To give a doctor's input, and a little bit more of an explanation as to why this really works, Dr. Pat Salber, MD, and Founder of The Doctor Weighs In comments: “researchers have been studying stem cells derived from menstrual blood for more than a decade. Stem cells are cells that have the capability of differentiating into different types of tissues. There are two major types of stem cells, embryonic and adult. Adult stem cells have a more limited differentiation potential, but avoid the ethical issues that have surrounded research with embryonic stem cells. Stem cells from menstrual blood are adult stem cells."
These stem cells are so important when it comes to new findings. “Stem cells serve as the backbone of research in the field of regenerative medicine – the focus which is to grow tissues, such as skin, to repair burn and other types of serious skin wounds.

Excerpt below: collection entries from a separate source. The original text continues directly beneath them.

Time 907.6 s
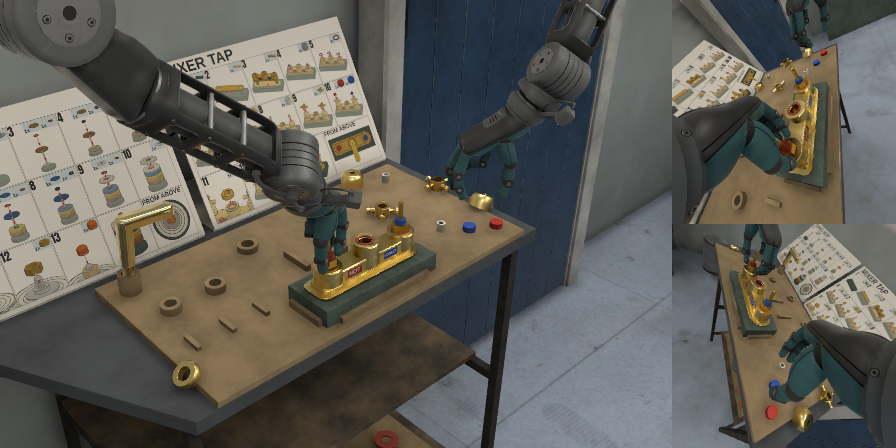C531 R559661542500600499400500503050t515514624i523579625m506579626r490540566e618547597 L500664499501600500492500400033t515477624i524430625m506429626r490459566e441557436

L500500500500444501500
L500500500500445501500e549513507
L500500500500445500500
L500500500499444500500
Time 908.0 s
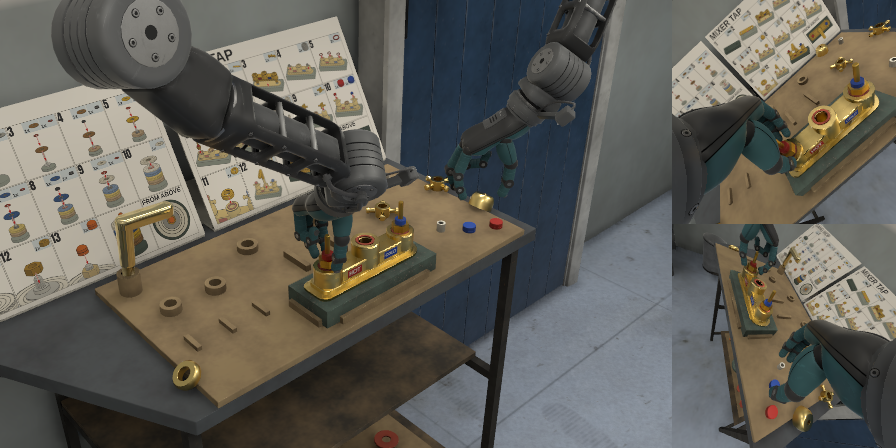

A certain type of stem cell, known as mesenchymal stem cells (MenSCs) derived from menstrual blood has been found to both grow well in the lab and have the capability to differentiate in various cell types, including skin. In addition to being used to grow tissues, their properties can be studied that will elucidate many different aspects of cell function," Dr. Salber explains.
To show the outpour of support for her efforts and this major girl power research, Villarreal remarks, “women are volunteering their samples happily report the arrival of their periods by giving samples to our lab announcing “de-identified sample number XXX arrived today!" It's a far cry from the stereotype of when “it's that time of the month."
How are these collections being done? “Although it might sound odd to collect menstrual blood, plastic cups have been developed to use in the collection process. This is similar to menstrual products, called menstrual cups, that have been on the market for many years," Dr. Salber says.
Equally shocking and innovative, this might be something that becomes more common practice in the future. And according to Dr. Salber, women may be able to not only use the menstrual blood for early detection, but be able to store the stem cells from it to help treat future diseases. “Companies are working to commercialize the use of menstrual blood stem cells. One company, for example, is offering a patented service to store menstrual blood stem cells for use in tissue generation if the need arises."